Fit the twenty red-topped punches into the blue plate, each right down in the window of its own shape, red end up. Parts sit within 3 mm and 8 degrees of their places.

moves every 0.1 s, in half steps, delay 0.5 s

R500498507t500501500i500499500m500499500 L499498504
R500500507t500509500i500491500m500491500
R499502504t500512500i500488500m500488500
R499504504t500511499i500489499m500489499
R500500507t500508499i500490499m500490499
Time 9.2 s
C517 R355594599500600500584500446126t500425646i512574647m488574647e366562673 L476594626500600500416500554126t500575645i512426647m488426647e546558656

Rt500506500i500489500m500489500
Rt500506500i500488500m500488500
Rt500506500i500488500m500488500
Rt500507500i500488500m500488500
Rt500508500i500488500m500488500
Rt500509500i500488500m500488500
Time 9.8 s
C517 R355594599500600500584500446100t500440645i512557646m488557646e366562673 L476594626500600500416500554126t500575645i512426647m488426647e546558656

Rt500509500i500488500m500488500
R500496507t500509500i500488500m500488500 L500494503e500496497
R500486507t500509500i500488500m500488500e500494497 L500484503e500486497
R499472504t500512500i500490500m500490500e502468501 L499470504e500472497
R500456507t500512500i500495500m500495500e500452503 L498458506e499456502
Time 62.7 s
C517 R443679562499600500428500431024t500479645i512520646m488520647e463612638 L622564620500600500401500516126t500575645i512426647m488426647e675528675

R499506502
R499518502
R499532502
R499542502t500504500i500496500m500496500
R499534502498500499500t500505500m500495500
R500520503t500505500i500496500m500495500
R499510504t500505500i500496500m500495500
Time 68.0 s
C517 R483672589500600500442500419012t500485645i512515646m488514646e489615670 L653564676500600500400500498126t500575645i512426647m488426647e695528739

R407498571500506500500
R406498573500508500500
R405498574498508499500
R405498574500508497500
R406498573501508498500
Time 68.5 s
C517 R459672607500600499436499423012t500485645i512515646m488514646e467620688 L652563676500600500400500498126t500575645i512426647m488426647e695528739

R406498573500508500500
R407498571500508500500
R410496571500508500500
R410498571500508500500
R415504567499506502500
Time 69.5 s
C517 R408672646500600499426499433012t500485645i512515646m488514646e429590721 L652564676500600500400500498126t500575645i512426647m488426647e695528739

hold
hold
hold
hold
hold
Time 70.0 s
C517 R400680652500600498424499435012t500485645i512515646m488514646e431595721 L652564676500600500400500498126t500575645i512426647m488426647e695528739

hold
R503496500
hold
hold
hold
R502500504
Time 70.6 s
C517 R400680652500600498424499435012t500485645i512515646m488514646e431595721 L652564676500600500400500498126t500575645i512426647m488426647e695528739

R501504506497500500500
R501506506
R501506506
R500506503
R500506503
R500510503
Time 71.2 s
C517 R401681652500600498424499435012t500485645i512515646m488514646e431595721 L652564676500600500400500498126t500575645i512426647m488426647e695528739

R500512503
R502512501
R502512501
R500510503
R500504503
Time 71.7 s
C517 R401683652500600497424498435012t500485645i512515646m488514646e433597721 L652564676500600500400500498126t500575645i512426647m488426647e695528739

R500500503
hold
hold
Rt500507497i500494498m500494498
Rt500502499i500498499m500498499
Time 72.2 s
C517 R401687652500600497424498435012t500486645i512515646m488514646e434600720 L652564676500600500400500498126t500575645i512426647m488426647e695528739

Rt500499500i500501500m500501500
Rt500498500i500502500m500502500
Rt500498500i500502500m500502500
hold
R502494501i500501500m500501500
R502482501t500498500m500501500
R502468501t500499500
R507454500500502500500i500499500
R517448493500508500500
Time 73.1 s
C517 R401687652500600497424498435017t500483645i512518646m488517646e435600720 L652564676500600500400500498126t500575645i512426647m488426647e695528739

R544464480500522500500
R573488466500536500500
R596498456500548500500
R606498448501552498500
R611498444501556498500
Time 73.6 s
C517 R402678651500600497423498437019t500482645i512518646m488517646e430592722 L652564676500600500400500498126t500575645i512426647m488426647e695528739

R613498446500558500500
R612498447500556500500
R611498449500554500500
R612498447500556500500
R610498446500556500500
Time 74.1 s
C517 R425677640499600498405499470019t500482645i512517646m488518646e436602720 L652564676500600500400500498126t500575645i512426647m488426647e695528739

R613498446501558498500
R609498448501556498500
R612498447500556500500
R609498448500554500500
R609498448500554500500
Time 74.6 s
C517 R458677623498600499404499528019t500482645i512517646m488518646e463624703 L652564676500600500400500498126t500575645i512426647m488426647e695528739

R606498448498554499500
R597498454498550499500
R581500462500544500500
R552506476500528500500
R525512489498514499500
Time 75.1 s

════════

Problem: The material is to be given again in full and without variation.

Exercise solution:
Fit the twenty red-topped punches into the blue plate, each right down in the window of its own shape, red end up. Parts sit within 3 mm and 8 degrees of their places.

moves every 0.1 s, in half steps, delay 0.5 s

R500498507t500501500i500499500m500499500 L499498504
R500500507t500509500i500491500m500491500
R499502504t500512500i500488500m500488500
R499504504t500511499i500489499m500489499
R500500507t500508499i500490499m500490499
Time 9.2 s
C517 R355594599500600500584500446126t500425646i512574647m488574647e366562673 L476594626500600500416500554126t500575645i512426647m488426647e546558656

Rt500506500i500489500m500489500
Rt500506500i500488500m500488500
Rt500506500i500488500m500488500
Rt500507500i500488500m500488500
Rt500508500i500488500m500488500
Rt500509500i500488500m500488500
Time 9.8 s
C517 R355594599500600500584500446100t500440645i512557646m488557646e366562673 L476594626500600500416500554126t500575645i512426647m488426647e546558656

Rt500509500i500488500m500488500
R500496507t500509500i500488500m500488500 L500494503e500496497
R500486507t500509500i500488500m500488500e500494497 L500484503e500486497
R499472504t500512500i500490500m500490500e502468501 L499470504e500472497
R500456507t500512500i500495500m500495500e500452503 L498458506e499456502
Time 62.7 s
C517 R443679562499600500428500431024t500479645i512520646m488520647e463612638 L622564620500600500401500516126t500575645i512426647m488426647e675528675

R499506502
R499518502
R499532502
R499542502t500504500i500496500m500496500
R499534502498500499500t500505500m500495500
R500520503t500505500i500496500m500495500
R499510504t500505500i500496500m500495500
Time 68.0 s
C517 R483672589500600500442500419012t500485645i512515646m488514646e489615670 L653564676500600500400500498126t500575645i512426647m488426647e695528739

R407498571500506500500
R406498573500508500500
R405498574498508499500
R405498574500508497500
R406498573501508498500
Time 68.5 s
C517 R459672607500600499436499423012t500485645i512515646m488514646e467620688 L652563676500600500400500498126t500575645i512426647m488426647e695528739

R406498573500508500500
R407498571500508500500
R410496571500508500500
R410498571500508500500
R415504567499506502500
Time 69.5 s
C517 R408672646500600499426499433012t500485645i512515646m488514646e429590721 L652564676500600500400500498126t500575645i512426647m488426647e695528739

hold
hold
hold
hold
hold
Time 70.0 s
C517 R400680652500600498424499435012t500485645i512515646m488514646e431595721 L652564676500600500400500498126t500575645i512426647m488426647e695528739

hold
R503496500
hold
hold
hold
R502500504
Time 70.6 s
C517 R400680652500600498424499435012t500485645i512515646m488514646e431595721 L652564676500600500400500498126t500575645i512426647m488426647e695528739

R501504506497500500500
R501506506
R501506506
R500506503
R500506503
R500510503
Time 71.2 s
C517 R401681652500600498424499435012t500485645i512515646m488514646e431595721 L652564676500600500400500498126t500575645i512426647m488426647e695528739

R500512503
R502512501
R502512501
R500510503
R500504503
Time 71.7 s
C517 R401683652500600497424498435012t500485645i512515646m488514646e433597721 L652564676500600500400500498126t500575645i512426647m488426647e695528739

R500500503
hold
hold
Rt500507497i500494498m500494498
Rt500502499i500498499m500498499
Time 72.2 s
C517 R401687652500600497424498435012t500486645i512515646m488514646e434600720 L652564676500600500400500498126t500575645i512426647m488426647e695528739

Rt500499500i500501500m500501500
Rt500498500i500502500m500502500
Rt500498500i500502500m500502500
hold
R502494501i500501500m500501500
R502482501t500498500m500501500
R502468501t500499500
R507454500500502500500i500499500
R517448493500508500500
Time 73.1 s
C517 R401687652500600497424498435017t500483645i512518646m488517646e435600720 L652564676500600500400500498126t500575645i512426647m488426647e695528739

R544464480500522500500
R573488466500536500500
R596498456500548500500
R606498448501552498500
R611498444501556498500
Time 73.6 s
C517 R402678651500600497423498437019t500482645i512518646m488517646e430592722 L652564676500600500400500498126t500575645i512426647m488426647e695528739

R613498446500558500500
R612498447500556500500
R611498449500554500500
R612498447500556500500
R610498446500556500500
Time 74.1 s
C517 R425677640499600498405499470019t500482645i512517646m488518646e436602720 L652564676500600500400500498126t500575645i512426647m488426647e695528739

R613498446501558498500
R609498448501556498500
R612498447500556500500
R609498448500554500500
R609498448500554500500
Time 74.6 s
C517 R458677623498600499404499528019t500482645i512517646m488518646e463624703 L652564676500600500400500498126t500575645i512426647m488426647e695528739

R606498448498554499500
R597498454498550499500
R581500462500544500500
R552506476500528500500
R525512489498514499500
Time 75.1 s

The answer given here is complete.